We found the location of the USB but still no luck.
We now need to find a backup of root.txt it seems. I first checked cron jobs to see if there was a task backing this file up somewhere. Looking at the drive info, I see mention of a SquashFS. I’ve never heard of it, but FS could mean File System so I gave it a google.
Thanks google, lets see how we can make use of this SquashFS file and see if it contains our final flag. This folder is already mounted so we can view the files as is. I’m running into permission issues when trying to access /root though and chmod seems to not work. I then tried to change the file permissions using unsquashfs, but its not installed. It then occurred to me I could change root’s password, switch to root, then view the files I don’t have access to!
While that got me access to /root, it didn’t have the flag. Maybe the USB was backed up too though? Nope, nothing in /media either. I started poking around some more and found another filesystem.squashfs file, so I think I need to get this to my machine and try to view the contents.
I don’t fully know what I’m doing so I am just googling any questions I have as I try to access the squashfs file.
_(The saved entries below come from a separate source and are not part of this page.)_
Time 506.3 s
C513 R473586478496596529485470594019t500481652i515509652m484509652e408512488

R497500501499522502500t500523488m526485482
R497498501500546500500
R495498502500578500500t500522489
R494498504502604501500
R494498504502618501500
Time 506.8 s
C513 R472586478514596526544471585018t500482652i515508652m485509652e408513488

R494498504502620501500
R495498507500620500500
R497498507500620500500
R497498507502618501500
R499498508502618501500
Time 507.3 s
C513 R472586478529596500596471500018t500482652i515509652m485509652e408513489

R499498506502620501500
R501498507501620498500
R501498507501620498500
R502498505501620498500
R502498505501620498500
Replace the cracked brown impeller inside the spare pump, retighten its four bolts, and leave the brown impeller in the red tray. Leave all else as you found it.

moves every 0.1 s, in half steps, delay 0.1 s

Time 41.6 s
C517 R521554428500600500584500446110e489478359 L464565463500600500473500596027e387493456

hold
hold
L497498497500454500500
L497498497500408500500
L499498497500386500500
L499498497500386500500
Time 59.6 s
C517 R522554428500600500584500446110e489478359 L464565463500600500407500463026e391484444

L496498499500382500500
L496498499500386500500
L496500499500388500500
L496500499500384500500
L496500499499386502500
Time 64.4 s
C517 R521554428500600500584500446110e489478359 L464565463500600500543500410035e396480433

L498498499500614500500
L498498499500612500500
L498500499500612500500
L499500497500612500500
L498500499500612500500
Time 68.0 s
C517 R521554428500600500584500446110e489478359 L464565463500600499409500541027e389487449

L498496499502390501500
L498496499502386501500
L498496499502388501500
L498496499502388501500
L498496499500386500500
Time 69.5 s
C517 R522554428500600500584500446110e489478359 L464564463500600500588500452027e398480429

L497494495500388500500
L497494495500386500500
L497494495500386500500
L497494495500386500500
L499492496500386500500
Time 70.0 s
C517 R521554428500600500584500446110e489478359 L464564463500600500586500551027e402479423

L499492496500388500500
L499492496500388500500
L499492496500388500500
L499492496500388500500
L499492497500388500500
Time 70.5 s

After a bit more poking around I decided I needed to refer to the guided mode questions again. Catching up to where we are, they are saying to run strings against the mount point of the drive. I hadn’t know this was possible before now. I knew the concept of files not being immediately deleted but not that we could access in memory data for a mounted drive by reading the contents of the mount point.
This one was a whirlwind, I really went all over the place. A couple good lessons here though. First, I should have tried those default ssh credentials against SSH and not just for the pi-hole login. Second, we can possibly recover some deleted data from memory by running strings against a drive’s mount point.
That feels a bit more obscure but this is supposed to be an easy room, so maybe not. Either way, very fun room and I even got some good docker experience out of it. Even if I didn’t end up using it haha.